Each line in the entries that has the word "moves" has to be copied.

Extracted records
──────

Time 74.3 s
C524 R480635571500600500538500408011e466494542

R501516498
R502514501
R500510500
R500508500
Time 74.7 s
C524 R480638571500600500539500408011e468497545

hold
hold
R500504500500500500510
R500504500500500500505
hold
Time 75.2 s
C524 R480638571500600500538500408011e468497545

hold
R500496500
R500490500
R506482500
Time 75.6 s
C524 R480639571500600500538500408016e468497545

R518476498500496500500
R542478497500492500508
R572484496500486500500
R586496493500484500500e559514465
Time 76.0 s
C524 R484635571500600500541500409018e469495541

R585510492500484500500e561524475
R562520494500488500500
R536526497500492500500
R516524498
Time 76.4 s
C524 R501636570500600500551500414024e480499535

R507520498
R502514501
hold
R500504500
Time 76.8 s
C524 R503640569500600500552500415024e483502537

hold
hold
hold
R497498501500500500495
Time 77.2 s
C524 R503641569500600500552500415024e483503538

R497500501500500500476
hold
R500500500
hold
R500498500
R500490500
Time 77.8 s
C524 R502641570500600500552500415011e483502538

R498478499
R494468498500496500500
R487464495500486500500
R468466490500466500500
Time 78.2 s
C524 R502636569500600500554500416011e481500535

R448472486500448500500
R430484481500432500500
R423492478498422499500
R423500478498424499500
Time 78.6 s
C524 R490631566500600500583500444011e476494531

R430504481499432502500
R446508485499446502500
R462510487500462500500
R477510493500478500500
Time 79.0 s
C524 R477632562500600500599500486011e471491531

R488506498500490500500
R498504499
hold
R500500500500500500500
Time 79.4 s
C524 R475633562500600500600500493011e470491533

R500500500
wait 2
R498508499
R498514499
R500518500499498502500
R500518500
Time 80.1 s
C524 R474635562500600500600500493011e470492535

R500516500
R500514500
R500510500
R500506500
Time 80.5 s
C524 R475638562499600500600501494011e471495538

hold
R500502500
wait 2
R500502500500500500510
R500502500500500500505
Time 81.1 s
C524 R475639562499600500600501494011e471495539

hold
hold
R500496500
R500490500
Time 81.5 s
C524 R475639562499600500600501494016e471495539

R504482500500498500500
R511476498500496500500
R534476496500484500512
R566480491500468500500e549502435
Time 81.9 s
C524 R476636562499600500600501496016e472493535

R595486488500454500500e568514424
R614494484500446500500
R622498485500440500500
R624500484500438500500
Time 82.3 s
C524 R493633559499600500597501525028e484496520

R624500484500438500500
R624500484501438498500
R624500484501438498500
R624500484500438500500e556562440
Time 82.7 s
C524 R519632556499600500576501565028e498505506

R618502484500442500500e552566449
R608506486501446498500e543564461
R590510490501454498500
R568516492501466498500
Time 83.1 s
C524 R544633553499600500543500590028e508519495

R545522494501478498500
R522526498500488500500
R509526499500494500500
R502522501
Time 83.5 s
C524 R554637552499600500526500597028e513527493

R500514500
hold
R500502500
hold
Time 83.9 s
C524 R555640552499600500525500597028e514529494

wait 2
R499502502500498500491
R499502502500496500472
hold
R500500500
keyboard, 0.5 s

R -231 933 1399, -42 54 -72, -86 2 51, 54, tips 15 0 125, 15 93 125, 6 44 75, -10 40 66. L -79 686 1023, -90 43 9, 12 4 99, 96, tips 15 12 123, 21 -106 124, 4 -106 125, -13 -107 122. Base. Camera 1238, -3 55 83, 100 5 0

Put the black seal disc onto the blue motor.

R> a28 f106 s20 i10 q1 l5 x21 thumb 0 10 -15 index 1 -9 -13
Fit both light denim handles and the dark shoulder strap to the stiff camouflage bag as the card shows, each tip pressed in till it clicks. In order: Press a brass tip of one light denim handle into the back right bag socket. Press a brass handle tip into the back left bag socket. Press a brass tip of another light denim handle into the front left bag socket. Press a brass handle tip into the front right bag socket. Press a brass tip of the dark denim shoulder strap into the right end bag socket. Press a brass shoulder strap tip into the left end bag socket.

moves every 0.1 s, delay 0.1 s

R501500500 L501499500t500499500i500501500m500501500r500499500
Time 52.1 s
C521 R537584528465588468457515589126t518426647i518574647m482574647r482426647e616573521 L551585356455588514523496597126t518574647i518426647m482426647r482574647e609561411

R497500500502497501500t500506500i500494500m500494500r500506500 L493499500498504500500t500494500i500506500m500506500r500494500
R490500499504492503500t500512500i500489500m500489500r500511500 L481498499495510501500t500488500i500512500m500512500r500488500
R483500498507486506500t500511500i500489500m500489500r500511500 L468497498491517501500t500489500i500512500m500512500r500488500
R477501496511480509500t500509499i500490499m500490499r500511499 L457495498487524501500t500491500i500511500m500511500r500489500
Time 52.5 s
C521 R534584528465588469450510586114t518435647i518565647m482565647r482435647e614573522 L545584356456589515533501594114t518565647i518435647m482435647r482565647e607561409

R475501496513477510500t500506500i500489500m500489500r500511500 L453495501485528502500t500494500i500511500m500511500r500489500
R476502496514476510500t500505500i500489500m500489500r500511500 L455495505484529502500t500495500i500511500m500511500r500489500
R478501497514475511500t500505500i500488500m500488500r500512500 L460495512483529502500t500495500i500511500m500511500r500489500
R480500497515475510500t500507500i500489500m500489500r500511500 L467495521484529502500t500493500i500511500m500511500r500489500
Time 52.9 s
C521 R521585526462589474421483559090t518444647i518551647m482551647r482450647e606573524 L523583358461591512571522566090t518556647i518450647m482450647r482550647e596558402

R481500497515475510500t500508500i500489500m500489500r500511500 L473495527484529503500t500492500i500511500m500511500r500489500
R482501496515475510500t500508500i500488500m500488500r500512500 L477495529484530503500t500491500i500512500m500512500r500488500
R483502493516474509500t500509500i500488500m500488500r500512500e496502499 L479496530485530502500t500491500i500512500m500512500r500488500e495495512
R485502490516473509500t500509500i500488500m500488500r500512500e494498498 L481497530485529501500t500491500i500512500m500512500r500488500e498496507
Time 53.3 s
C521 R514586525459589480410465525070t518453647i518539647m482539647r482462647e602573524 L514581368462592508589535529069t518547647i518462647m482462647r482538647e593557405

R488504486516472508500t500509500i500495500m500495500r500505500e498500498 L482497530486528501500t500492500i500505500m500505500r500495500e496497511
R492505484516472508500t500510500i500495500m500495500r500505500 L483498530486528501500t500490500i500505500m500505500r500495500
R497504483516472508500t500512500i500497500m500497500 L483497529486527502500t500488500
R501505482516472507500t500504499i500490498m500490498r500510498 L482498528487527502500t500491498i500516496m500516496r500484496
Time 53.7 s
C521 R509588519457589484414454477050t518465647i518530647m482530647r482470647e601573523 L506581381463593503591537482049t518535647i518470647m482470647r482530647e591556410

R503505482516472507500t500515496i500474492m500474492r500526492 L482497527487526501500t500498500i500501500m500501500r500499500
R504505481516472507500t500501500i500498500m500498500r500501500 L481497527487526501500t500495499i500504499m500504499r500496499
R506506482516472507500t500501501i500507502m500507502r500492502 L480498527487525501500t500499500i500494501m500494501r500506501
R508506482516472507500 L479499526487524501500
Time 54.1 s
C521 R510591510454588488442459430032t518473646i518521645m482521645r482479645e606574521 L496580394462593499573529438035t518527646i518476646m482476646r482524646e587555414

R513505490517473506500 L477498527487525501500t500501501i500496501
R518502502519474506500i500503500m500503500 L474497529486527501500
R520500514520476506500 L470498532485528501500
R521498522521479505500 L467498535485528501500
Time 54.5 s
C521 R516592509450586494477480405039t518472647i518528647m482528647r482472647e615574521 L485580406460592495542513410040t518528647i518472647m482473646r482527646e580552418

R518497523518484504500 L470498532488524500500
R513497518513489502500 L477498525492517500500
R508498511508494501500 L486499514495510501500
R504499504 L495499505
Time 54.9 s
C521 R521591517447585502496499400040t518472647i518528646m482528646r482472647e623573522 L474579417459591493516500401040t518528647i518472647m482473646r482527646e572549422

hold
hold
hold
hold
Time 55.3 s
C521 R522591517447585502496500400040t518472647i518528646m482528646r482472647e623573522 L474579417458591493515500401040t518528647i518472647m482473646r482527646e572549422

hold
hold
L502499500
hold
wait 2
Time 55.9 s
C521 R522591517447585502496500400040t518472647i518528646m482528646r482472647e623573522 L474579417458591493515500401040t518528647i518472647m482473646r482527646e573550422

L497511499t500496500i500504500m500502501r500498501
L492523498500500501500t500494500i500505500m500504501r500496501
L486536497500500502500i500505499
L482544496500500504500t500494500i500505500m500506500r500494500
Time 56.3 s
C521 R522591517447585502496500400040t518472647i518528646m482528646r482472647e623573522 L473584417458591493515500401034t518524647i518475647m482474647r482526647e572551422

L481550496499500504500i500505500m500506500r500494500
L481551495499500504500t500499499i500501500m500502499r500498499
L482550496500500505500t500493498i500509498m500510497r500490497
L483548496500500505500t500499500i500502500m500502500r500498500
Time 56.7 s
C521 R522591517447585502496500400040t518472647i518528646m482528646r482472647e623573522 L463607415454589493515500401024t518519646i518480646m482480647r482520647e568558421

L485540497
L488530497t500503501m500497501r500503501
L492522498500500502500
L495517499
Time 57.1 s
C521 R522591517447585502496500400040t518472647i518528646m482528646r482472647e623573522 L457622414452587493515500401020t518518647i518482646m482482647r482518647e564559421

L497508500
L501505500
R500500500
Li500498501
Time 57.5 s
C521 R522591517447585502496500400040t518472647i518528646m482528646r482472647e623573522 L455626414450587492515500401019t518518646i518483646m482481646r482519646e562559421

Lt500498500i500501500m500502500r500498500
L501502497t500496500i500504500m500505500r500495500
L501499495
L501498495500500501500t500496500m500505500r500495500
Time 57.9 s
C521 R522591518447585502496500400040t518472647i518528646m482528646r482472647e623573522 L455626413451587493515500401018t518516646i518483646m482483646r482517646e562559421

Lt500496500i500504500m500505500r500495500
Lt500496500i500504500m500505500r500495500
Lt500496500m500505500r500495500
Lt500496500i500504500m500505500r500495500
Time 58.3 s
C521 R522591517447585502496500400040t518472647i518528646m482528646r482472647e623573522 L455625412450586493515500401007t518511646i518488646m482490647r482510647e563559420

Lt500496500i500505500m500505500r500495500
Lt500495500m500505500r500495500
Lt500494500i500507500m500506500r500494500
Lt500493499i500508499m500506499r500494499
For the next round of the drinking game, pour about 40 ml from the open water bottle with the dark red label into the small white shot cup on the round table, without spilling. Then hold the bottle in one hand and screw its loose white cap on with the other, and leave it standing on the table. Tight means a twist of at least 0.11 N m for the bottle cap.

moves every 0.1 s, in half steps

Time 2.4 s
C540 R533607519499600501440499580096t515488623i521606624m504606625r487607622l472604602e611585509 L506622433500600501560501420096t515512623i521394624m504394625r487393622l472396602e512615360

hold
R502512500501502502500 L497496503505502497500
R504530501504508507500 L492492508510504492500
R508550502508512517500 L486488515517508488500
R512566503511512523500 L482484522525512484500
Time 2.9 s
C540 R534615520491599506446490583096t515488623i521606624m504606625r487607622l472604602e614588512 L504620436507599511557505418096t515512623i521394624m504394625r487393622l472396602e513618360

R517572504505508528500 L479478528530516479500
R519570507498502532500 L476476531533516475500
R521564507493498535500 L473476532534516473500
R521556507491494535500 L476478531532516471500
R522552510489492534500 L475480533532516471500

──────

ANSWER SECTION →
moves every 0.1 s, delay 0.1 s
moves every 0.1 s, in half steps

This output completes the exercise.